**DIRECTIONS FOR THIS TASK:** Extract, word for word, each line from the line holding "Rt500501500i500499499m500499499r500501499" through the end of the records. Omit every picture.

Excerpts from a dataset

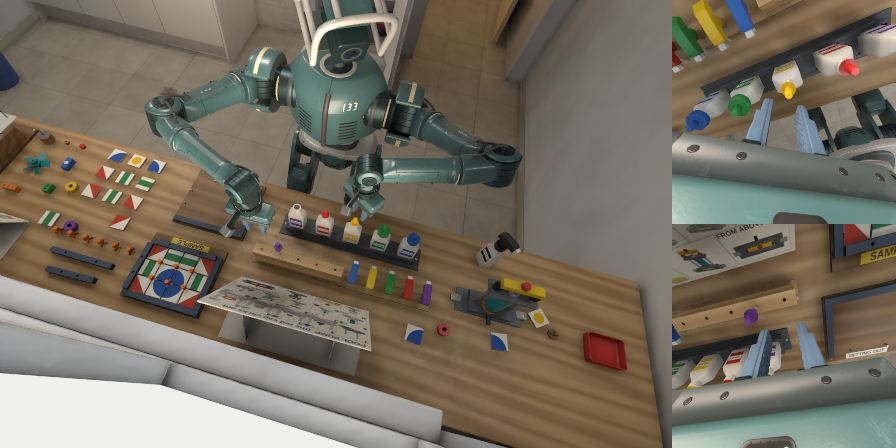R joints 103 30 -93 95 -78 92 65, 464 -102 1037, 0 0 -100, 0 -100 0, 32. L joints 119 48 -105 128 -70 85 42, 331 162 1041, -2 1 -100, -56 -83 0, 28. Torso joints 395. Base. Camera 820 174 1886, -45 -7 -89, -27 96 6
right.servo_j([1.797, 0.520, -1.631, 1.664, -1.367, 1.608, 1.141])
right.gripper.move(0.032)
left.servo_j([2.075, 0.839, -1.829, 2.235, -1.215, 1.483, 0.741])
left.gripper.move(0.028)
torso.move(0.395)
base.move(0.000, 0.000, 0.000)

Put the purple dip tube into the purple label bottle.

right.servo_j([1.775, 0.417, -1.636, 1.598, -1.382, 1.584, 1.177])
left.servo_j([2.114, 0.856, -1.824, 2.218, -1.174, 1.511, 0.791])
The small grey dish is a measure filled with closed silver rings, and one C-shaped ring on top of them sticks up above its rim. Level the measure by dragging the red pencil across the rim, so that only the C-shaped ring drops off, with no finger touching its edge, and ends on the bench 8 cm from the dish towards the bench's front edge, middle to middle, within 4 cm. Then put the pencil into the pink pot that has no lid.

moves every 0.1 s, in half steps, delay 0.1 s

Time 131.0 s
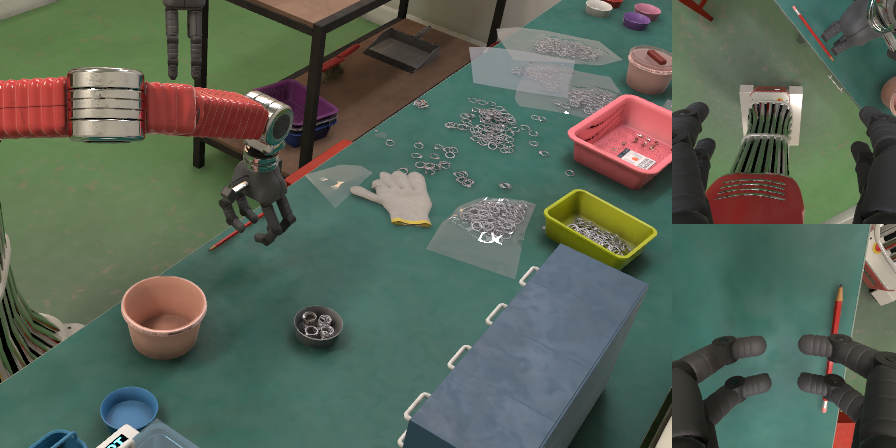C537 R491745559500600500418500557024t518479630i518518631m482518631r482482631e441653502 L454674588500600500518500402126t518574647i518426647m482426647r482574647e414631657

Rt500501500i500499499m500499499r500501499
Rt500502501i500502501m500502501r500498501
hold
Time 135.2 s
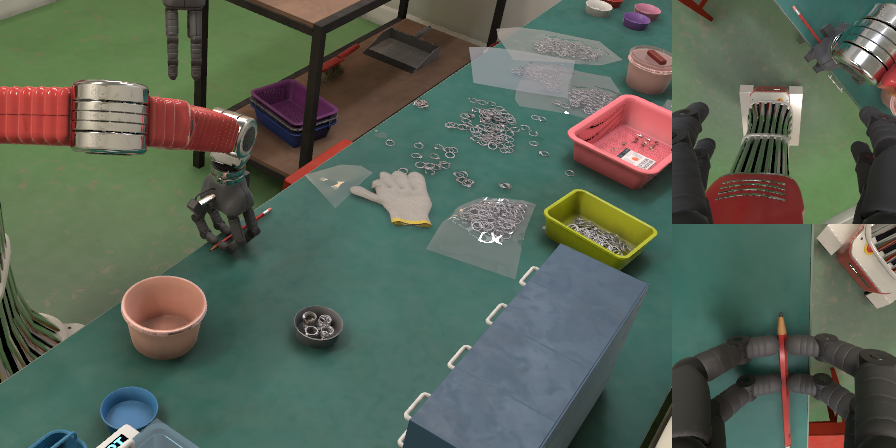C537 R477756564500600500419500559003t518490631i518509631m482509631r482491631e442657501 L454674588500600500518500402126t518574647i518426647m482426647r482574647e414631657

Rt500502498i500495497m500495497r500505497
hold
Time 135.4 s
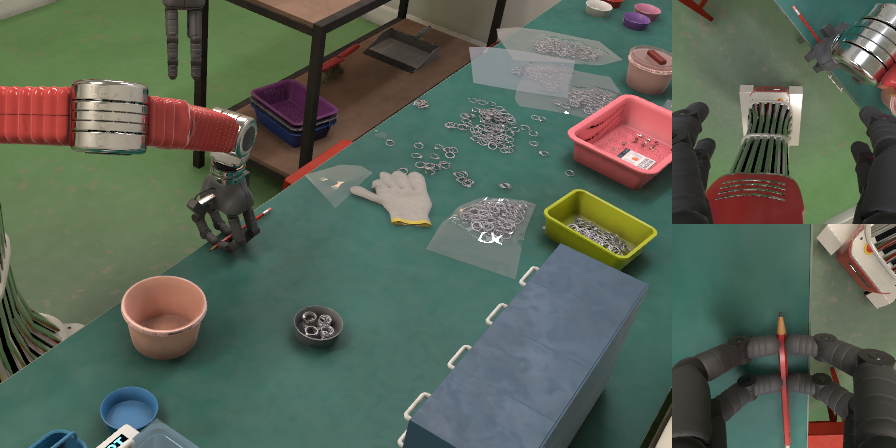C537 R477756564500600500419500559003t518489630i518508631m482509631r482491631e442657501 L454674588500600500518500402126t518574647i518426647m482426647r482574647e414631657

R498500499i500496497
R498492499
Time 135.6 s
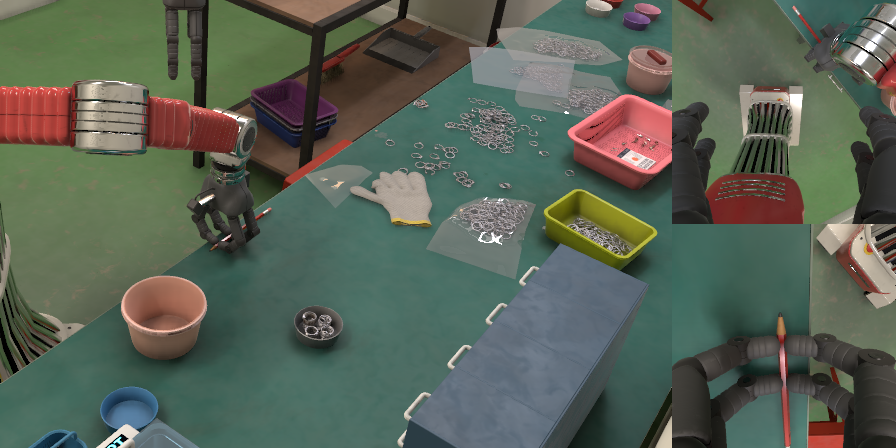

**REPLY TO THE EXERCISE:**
Rt500501500i500499499m500499499r500501499
Rt500502501i500502501m500502501r500498501
hold
Time 135.2 s
C537 R477756564500600500419500559003t518490631i518509631m482509631r482491631e442657501 L454674588500600500518500402126t518574647i518426647m482426647r482574647e414631657

Rt500502498i500495497m500495497r500505497
hold
Time 135.4 s
C537 R477756564500600500419500559003t518489630i518508631m482509631r482491631e442657501 L454674588500600500518500402126t518574647i518426647m482426647r482574647e414631657

R498500499i500496497
R498492499
Time 135.6 s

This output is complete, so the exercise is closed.